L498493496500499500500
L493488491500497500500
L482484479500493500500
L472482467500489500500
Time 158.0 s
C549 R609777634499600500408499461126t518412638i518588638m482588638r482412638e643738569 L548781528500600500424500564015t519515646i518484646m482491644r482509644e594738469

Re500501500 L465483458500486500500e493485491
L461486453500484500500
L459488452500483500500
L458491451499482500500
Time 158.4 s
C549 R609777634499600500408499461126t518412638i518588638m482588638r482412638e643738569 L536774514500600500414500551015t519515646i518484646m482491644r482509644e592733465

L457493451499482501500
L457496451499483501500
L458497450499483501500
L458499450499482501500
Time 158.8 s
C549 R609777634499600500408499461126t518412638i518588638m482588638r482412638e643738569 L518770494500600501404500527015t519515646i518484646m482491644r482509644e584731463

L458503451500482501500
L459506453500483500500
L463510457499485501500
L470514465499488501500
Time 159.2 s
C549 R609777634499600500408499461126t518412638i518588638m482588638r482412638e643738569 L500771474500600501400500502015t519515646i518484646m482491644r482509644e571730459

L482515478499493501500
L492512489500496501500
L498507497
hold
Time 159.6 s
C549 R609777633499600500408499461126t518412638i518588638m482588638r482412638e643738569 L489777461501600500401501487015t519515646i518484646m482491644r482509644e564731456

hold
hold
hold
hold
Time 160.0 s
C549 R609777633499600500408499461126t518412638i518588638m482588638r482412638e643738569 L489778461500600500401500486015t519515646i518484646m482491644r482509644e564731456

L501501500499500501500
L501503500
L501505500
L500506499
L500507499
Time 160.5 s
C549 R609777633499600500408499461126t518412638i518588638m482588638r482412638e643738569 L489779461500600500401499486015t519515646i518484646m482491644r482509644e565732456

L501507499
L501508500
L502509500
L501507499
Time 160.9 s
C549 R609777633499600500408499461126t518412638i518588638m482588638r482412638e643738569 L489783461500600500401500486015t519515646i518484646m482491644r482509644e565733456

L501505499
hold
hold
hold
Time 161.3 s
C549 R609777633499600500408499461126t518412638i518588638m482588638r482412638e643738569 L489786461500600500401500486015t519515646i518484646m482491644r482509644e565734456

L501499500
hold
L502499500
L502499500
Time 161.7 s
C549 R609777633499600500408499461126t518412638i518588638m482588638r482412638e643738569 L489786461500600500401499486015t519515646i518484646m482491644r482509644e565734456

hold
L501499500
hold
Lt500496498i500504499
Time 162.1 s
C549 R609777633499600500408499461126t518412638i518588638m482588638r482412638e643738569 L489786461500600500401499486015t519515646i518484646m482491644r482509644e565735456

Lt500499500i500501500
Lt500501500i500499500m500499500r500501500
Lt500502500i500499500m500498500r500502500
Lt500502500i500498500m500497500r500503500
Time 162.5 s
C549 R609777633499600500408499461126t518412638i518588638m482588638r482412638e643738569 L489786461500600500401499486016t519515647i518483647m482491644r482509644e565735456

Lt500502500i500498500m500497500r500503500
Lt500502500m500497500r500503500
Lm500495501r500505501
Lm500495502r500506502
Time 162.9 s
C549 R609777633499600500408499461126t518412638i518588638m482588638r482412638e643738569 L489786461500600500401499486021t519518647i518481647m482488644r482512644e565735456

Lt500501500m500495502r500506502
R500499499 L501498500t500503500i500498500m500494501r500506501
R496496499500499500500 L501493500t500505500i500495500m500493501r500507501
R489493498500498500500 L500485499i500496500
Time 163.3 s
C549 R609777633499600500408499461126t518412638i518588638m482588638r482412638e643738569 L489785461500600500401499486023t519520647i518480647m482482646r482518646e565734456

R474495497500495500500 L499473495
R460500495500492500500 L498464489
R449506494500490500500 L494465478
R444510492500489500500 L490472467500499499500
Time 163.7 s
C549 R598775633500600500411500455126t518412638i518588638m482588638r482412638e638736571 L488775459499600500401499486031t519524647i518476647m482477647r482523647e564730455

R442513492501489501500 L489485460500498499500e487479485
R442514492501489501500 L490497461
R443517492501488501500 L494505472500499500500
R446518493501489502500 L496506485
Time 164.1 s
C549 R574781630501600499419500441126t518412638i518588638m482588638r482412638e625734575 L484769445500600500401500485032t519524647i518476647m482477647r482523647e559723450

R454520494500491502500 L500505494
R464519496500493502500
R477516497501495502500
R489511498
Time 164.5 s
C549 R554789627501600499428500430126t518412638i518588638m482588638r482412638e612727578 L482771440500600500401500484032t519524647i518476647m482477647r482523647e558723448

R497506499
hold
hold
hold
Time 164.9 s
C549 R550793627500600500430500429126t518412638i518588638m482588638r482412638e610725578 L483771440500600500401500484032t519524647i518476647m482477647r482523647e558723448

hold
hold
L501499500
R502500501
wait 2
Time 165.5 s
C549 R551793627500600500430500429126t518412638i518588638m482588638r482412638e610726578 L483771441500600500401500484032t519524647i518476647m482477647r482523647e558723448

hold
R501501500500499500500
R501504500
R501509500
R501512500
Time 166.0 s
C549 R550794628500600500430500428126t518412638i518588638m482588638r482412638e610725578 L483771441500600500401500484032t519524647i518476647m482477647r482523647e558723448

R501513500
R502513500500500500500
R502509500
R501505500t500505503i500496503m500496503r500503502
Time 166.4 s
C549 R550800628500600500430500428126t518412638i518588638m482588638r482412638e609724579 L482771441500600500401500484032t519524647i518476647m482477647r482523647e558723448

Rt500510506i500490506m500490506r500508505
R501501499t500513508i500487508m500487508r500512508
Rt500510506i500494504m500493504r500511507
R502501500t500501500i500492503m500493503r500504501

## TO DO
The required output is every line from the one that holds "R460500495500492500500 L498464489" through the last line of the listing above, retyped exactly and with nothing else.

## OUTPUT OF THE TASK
R460500495500492500500 L498464489
R449506494500490500500 L494465478
R444510492500489500500 L490472467500499499500
Time 163.7 s
C549 R598775633500600500411500455126t518412638i518588638m482588638r482412638e638736571 L488775459499600500401499486031t519524647i518476647m482477647r482523647e564730455

R442513492501489501500 L489485460500498499500e487479485
R442514492501489501500 L490497461
R443517492501488501500 L494505472500499500500
R446518493501489502500 L496506485
Time 164.1 s
C549 R574781630501600499419500441126t518412638i518588638m482588638r482412638e625734575 L484769445500600500401500485032t519524647i518476647m482477647r482523647e559723450

R454520494500491502500 L500505494
R464519496500493502500
R477516497501495502500
R489511498
Time 164.5 s
C549 R554789627501600499428500430126t518412638i518588638m482588638r482412638e612727578 L482771440500600500401500484032t519524647i518476647m482477647r482523647e558723448

R497506499
hold
hold
hold
Time 164.9 s
C549 R550793627500600500430500429126t518412638i518588638m482588638r482412638e610725578 L483771440500600500401500484032t519524647i518476647m482477647r482523647e558723448

hold
hold
L501499500
R502500501
wait 2
Time 165.5 s
C549 R551793627500600500430500429126t518412638i518588638m482588638r482412638e610726578 L483771441500600500401500484032t519524647i518476647m482477647r482523647e558723448

hold
R501501500500499500500
R501504500
R501509500
R501512500
Time 166.0 s
C549 R550794628500600500430500428126t518412638i518588638m482588638r482412638e610725578 L483771441500600500401500484032t519524647i518476647m482477647r482523647e558723448

R501513500
R502513500500500500500
R502509500
R501505500t500505503i500496503m500496503r500503502
Time 166.4 s
C549 R550800628500600500430500428126t518412638i518588638m482588638r482412638e609724579 L482771441500600500401500484032t519524647i518476647m482477647r482523647e558723448

Rt500510506i500490506m500490506r500508505
R501501499t500513508i500487508m500487508r500512508
Rt500510506i500494504m500493504r500511507
R502501500t500501500i500492503m500493503r500504501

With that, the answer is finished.